舞台上にはフル・オーケストラの皆様がいて、その手前に階段(5段だった!これ、楽譜を表現しているらしいです)シモテとカミテに見張り台のような階段セット。シモテ側手前には医師の診察室。オケの指揮者が軍服を着ていたのにも意味アリ(と思う)
グレーを基調とした囚人(病人?)服。
看守らしきダンサーさんが7人(これ、音階を表現しているらしいです。ううーん。観る前に知っておけば良かった情報が多すぎる!)
自分はオーケストラを連れている、と言い張るイワノフ。一方アレクサンドルは政府に対する反逆で同じ病室(?)監獄(?)に入れられる。
この二人が(いや、アレクサンドルの息子を入れれば三人が)同じ名前なのもミソなんだと思う…
もしかして自分もアタマの中にオーケストラいるかな~とか思う時もあるが(^_^;)
まぁイワノフほどではない。
オーケストラ=社会の秩序の象徴らしい。(「らしい」多いなorz)
和を乱すモノは排除される傾向にある現代だから、この作品を今観るというのも良いのではないかな。
このタイトルの「良い子」も、言うこと聞いて大人しくしてれば…って事だし、「ご褒美」も和にハマっていれば良いこと(?)あるよ~って暗に圧をかけられている感じ。
イワノフの発言に面倒くさくなって、「オーケストラはいる!」と叫んでしまう医師や、その上司である大佐の言うことには何の意見を挟むことが出来ない体勢。
また大佐の登場シーンがねぇ~。白飛びするくらいの神々しい照明と音楽…
「天才」と呼ばれている大佐だけど、結局病院(いや、監獄か?)内でアレクサンドルにハンストで死なれては困るので、とらえどころのない質問を双方にして出してしまうんだな。

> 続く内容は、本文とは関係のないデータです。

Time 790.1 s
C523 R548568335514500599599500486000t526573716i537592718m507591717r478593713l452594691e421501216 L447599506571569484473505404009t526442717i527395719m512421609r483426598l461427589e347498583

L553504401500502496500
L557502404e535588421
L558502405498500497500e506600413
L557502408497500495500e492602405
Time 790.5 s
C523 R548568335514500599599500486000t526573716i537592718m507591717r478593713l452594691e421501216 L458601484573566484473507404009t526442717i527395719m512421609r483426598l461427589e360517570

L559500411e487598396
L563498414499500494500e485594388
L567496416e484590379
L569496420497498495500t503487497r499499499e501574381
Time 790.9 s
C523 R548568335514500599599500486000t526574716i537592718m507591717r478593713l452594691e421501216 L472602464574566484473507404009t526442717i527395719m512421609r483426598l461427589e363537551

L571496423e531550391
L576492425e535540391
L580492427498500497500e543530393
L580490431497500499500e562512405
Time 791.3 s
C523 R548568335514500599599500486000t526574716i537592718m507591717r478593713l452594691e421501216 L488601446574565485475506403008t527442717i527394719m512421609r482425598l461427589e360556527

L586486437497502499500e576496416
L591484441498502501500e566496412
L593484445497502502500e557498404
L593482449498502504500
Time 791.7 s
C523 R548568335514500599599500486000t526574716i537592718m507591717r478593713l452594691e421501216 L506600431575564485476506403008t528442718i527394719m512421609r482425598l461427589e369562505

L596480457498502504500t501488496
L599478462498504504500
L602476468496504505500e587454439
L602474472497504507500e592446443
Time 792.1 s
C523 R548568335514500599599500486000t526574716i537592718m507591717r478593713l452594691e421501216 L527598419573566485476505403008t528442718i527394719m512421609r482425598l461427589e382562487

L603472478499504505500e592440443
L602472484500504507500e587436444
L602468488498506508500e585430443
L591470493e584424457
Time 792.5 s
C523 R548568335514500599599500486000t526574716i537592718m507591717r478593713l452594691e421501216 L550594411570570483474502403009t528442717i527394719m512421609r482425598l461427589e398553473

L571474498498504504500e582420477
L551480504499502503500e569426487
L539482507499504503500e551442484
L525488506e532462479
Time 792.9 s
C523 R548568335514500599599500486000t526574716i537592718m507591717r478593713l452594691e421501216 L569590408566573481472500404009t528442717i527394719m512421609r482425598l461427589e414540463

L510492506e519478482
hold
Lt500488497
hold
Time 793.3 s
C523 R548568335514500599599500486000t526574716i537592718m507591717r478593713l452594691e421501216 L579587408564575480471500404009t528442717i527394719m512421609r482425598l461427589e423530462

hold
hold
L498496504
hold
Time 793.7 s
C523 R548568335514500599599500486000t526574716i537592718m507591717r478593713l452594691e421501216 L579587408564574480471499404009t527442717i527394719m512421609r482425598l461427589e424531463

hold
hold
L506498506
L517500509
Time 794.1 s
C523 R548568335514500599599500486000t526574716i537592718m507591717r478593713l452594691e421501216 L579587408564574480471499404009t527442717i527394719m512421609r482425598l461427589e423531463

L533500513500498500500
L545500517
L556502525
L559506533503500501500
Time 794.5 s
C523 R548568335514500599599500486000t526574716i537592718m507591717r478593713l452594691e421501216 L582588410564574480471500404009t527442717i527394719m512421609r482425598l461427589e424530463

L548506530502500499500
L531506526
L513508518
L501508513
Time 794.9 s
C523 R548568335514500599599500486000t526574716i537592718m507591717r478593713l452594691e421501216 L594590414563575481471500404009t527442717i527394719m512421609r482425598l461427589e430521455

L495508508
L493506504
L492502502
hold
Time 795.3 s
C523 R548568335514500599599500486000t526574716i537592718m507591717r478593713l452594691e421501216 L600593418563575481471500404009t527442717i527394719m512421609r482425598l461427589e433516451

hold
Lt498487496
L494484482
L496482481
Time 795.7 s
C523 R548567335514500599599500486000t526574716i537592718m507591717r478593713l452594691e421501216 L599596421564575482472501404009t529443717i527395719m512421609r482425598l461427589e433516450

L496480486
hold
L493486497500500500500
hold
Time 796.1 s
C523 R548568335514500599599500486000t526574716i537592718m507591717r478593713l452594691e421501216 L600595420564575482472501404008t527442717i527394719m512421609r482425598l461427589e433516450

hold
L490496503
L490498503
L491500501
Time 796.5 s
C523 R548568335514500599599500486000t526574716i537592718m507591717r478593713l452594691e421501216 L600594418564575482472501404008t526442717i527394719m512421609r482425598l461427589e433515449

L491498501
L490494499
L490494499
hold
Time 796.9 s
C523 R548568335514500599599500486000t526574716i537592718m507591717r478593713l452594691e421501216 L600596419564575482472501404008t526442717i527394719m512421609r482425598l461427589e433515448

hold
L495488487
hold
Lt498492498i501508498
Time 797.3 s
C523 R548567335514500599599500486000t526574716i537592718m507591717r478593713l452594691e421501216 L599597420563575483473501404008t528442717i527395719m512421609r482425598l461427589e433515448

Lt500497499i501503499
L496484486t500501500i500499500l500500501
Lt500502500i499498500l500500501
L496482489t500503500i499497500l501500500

サーシャが歌う歌も、音階に意味があるらしく(^_^;)自分は解らなかったけどw
「パパ、言うこと聞いて…楽になるから」とか「お願い、嘘ついて」とパパの意思を曲げてでも出てきて欲しい息子の願い。
堤アレクサンドルの憔悴加減が凄い。
イワノフの橋本くん初見。難解な戯曲でしたが頑張っていました。橋本くん目当てのジャニーズファンも沢山いましたが、こういう作品に触れて、他の演劇にも興味持ってもらえたらいいなぁ~と思います。
小手さんの医師がいいキャラしてますw
ダンスがコンテンポラリーだったし、なんだか観劇後はアタマウニになってました…
ラストでアレクサンドルが見えないオーケストラの指揮台に立った意味とか、色々友と語り合いながら劇場を後にしました。